This is not an observation about cynicism. It does not require that politicians be secretly calculating rather than genuinely outraged. The trap is structural, not psychological. When the institution’s primary product becomes the acknowledgment of harm rather than its repair, even sincere actors begin operating within a reward system that punishes resolution. A political movement that achieves its demand — tangibly, measurably, in law and material reality — loses its organizing principle. The television cameras move elsewhere. The fundraising emails stop producing the same urgency. The wound, which was the movement’s identity, heals, and with it goes the particular form of social solidarity that the wound had organized. This is why so many political victories in the last fifty years have been simultaneously real and insufficient: they were absorbed by the spectacle machinery before they could consolidate into changed material conditions.

The media infrastructure that grew alongside this institutional shift was not a neutral amplifier. By the time cable news had fully matured into its present form — CNN launching in 1980, Fox News in 1996, the subsequent proliferation of partisan digital channels — the economic model of political media had converged entirely with the emotional logic Brown described. Outrage generates engagement. Engagement generates revenue. This is not a metaphor. The advertising rates for cable news segments covering active political conflict run measurably higher than those covering policy passage or institutional routine. The industry has a direct financial stake in the non-resolution of the anger it broadcasts, which means it is structurally incapable of covering the conditions that might end it.
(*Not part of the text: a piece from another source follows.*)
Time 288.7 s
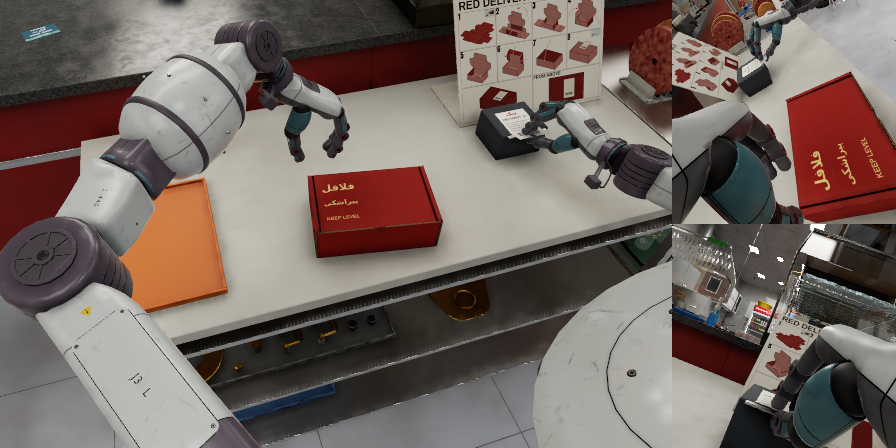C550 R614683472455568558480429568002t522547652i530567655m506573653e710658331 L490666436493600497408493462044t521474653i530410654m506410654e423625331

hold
What gets produced in this system is something that resembles political action while functioning as its substitute. A constituency watches its anger reflected back at scale, amplified, validated, given the production values of importance — and the act of watching substitutes for the more effortful, less cinematically satisfying work of organizing, negotiating, or tolerating the ambiguity of partial victories. The spectacle of grievance is, among other things, an extremely efficient way to keep people feeling politically active while keeping the underlying conditions stable. You can spend an entire decade consuming content about inequality without ever attending a zoning board meeting where inequality is actually produced and reproduced at the municipal level.

There is a particular cruelty embedded in systems that offer recognition in place of remedy. The person who comes to politics carrying a real injury — economic, social, historical — is met with a mirror instead of a lever. The mirror is flattering. It confirms that the injury is real, that it matters, that others share it. But a mirror cannot move anything. The recognition, however genuine, leaves the underlying conditions intact, and the person who sought remedy departs instead with validation — which is to say, with nothing changed except their sense of having been seen.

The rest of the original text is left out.